Couch Analysts Note

    Over the past couple of weeks, Habr has been born several posts (and a couple of dozens of tantrums in the comments) about the purchase of Nokia by Microsoft and the role of Elop in this process (for example: 1 , 2 , 3 ). As a result of numerous discussions, as well as anonymous drains from super-reliable sources, the leading mobile analysts finally established themselves that Elop was sent to Nokia to destroy it and sell it cheaper to Microsoft.

    In the last of these topics, someone iliabvf asked my opinion on this issue - obviously, due to the fact that six months ago I published a post in which, as it seemed to many, I defended Elop.

    Dear Couch Analysts! Under the cut are two tables that will undoubtedly interest you.



    Here is the distribution of forces in the mobile phone sales market 10 years ago, in 2003.

    Nokia 34.70%
    Motorola 14.50%
    Samsung 10.50%
    Siemens 8.40%
    SonyEricsson 5.10%
    LG 5.00%
    Panasonic 3.20%
    NEC 2.60%
    Alcatel 1.40%
    Sagem 1.20%
    Others 13.30%

    (units of phones sold, source: gsmserver.com/articles/sales2003.php )

    But the distribution of forces in the sales market for the current year:

    Samsung 24.7
    Nokia 14
    Apple 7.3
    LG Electronics 3.9
    ZTE 3.5
    Huawei 2.6
    Lenovo 2.5
    TCL 2.3 Communication
    Sony Mobile Communications 2.2
    Yulong 1.8
    Others 35,1

    (phone number of units sold, source: www.gartner.com/newsroom/id/2573415 )

    But More more fun, separately on smartphones:

    Samsung 31.7
    Apple 14.2
    LG Electronics 5.1
    Lenovo 4.7
    ZTE 4.3
    Others 40

    (from there)

    Do you notice anything? Let me tell you: 2 (two) manufacturers: Samsung and LG were able to survive the change of the “cool vendor phones” paradigm to “the same flat shovels with a touch screen”. (Two and a half, if you count half of Sony Erickson, and he is more likely dead than alive.) I honestly don’t know why - but, I suppose, because of their initial paradigm, “we constantly throw as many models as possible into all segments of all markets. "

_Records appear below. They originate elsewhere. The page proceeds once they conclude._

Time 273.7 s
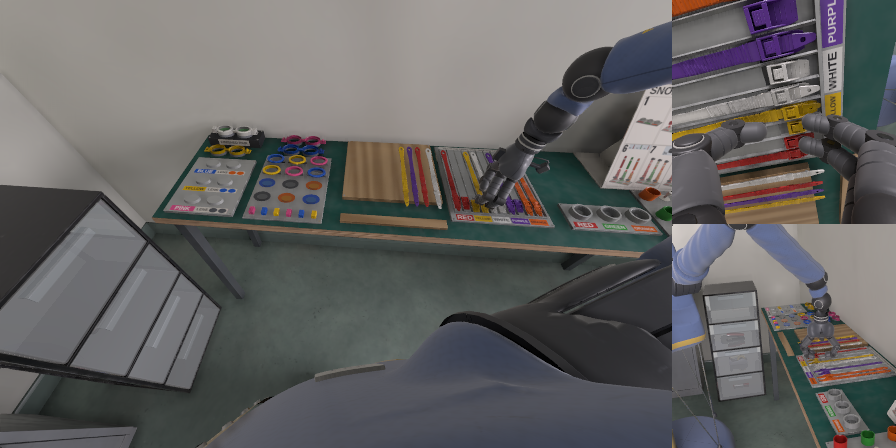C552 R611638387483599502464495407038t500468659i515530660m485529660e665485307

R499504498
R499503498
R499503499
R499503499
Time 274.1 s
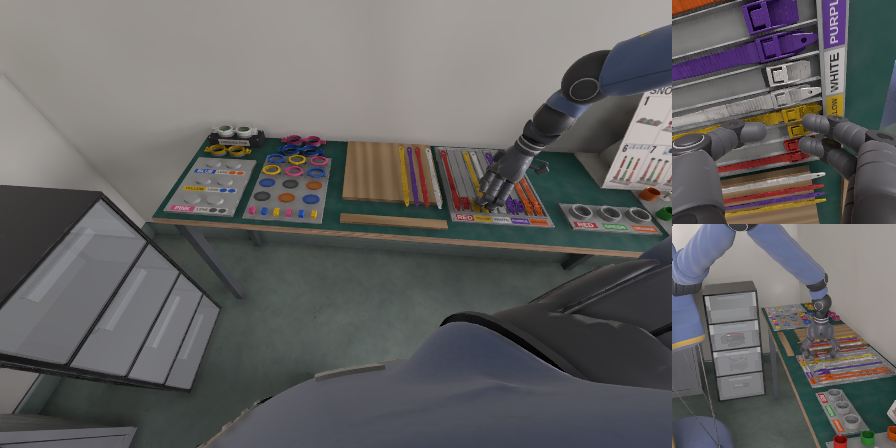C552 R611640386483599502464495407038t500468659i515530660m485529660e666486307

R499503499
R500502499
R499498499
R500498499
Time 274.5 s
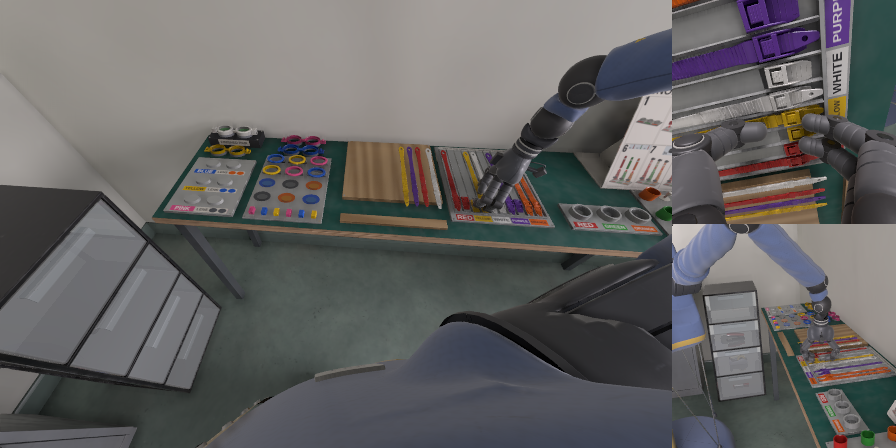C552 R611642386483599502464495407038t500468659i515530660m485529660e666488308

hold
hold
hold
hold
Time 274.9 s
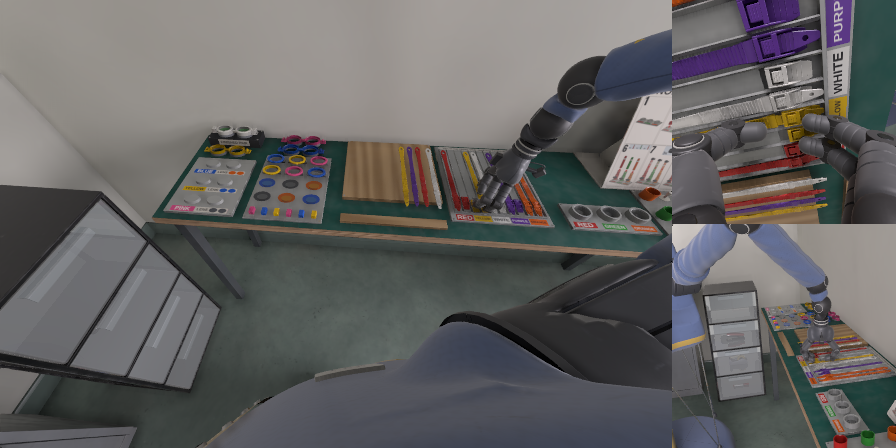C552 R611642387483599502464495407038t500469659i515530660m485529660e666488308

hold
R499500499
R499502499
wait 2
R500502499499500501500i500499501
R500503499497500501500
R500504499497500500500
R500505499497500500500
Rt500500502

    Now to how Elop "reduced the cost of Nokia." Wipe your eyes: in the market, chew on companies-with-history-eminent-brand-patent-package-and-all-cheap. Motorola, HTC, Blackberry, Siemens Mobile, Panasonic Mobile, BenQ Mobile, Ericsson, NEC Casio Mobile Communications, Alcatel-Lucent, thousands of them, hesitate to list. Who needs your Nokia for $ 7 billion, in the market of wild dumping, all major players are getting rid of mobile units or have already got rid of them.

    None of the old market players was ready for the fact that the mass consumer instead of beautifully painted plastic whistles wants a shovel on an android. Remember, once the main money was made on "designer" phones - Motorola RAZR cost 800 bucks at the time of release, and no one cared that it had 5.5 megabytes of memory inside.

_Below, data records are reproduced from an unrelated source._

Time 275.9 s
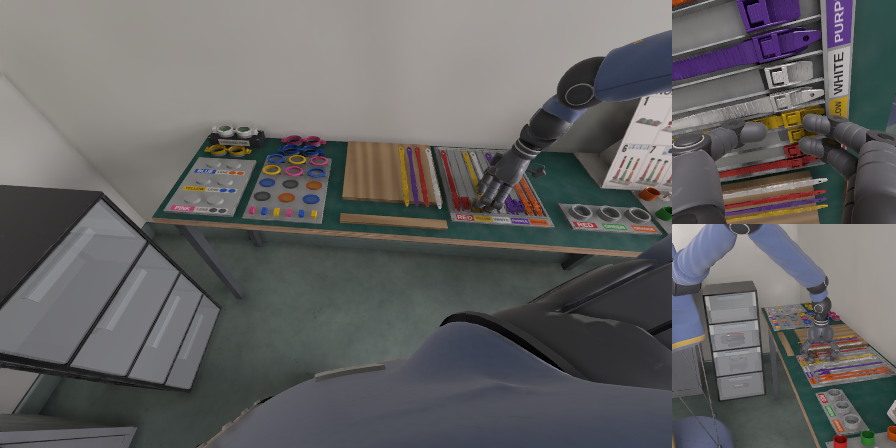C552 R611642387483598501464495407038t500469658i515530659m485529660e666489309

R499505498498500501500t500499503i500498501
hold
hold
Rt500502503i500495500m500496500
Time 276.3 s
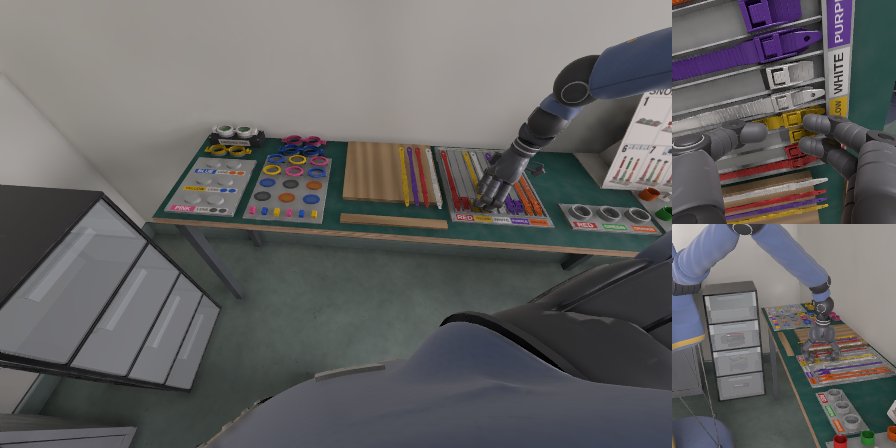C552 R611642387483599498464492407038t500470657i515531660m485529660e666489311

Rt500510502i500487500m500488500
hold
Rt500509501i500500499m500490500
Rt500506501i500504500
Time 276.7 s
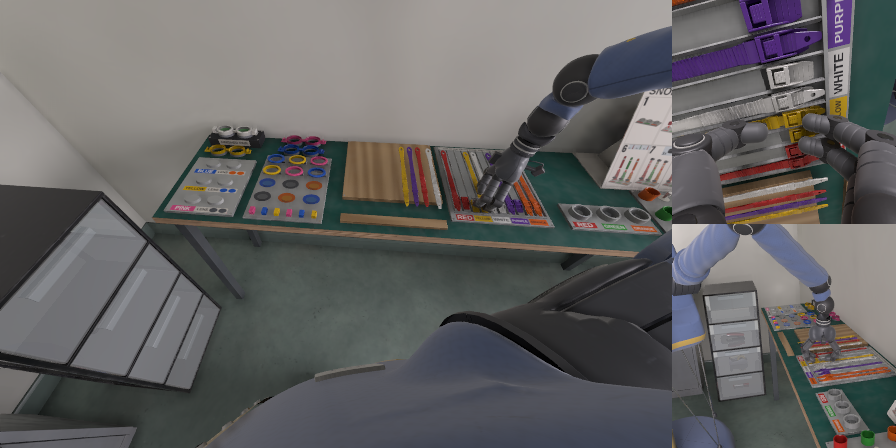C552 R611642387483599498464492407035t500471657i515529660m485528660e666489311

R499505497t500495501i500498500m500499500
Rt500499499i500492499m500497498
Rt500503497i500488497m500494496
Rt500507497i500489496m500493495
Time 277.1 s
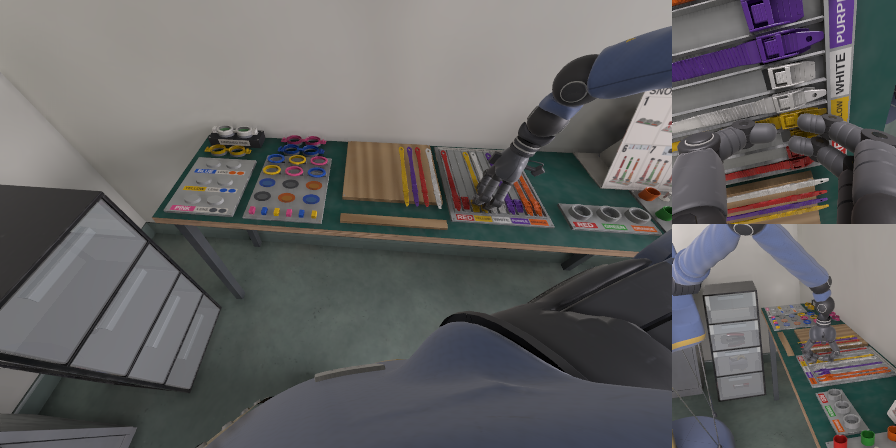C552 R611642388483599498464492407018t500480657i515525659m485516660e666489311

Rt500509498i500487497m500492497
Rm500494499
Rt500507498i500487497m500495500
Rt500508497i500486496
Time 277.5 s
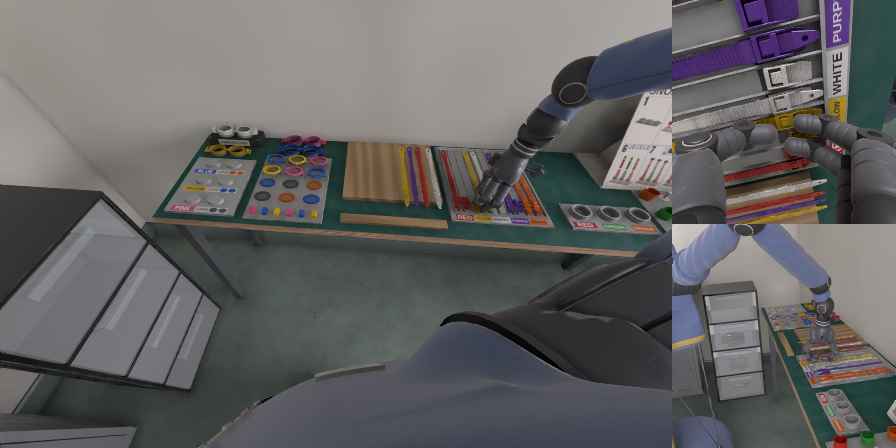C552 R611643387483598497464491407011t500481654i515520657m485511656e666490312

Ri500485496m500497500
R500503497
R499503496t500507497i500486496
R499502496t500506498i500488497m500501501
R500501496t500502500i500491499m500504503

    And now the manufacturer of the premium class is exactly one (Apple), all the rest compete mainly in features and price. Siemens and Motorola, all of a sudden, life did not prepare for this. And Nokia too.

    Yes, to the question of mobile operating systems that Nokia developed so abruptly and which Elop ditched to switch to VinFon. Take a look around: on the market of these cool operating systems, there are no less than the former giants of the mobile industry with hot fans: PalmOS / WebOS, Motorola EZX Linux, BBX, BlackBerry Tablet OS, Sallfish, Ubuntu Phone, FirefoxOS, Bada - choose any, half of them are for free in the form of source!

    This is all I need. Nokia in 2009 confidently and with a song went straight to hell. One could wait until she stupidly went bankrupt (and Nokia would have gone bankrupt enchantingly, with her 100 thousand employees), and bought for a dollar - and there was absolutely no need to send any Trojan horses there. Thanks to Elop, Microsoft did not buy a bankrupt, but a company with a more or less stable position in the market, with three years of experience working closely on its axis and with a more or less interesting niche in the market. And those members of the board of directors who hired Elop to sell the company, apparently already understood what options they had for further “development”. And how to evaluate this activity from a moral point of view - this, sorry, is not for me.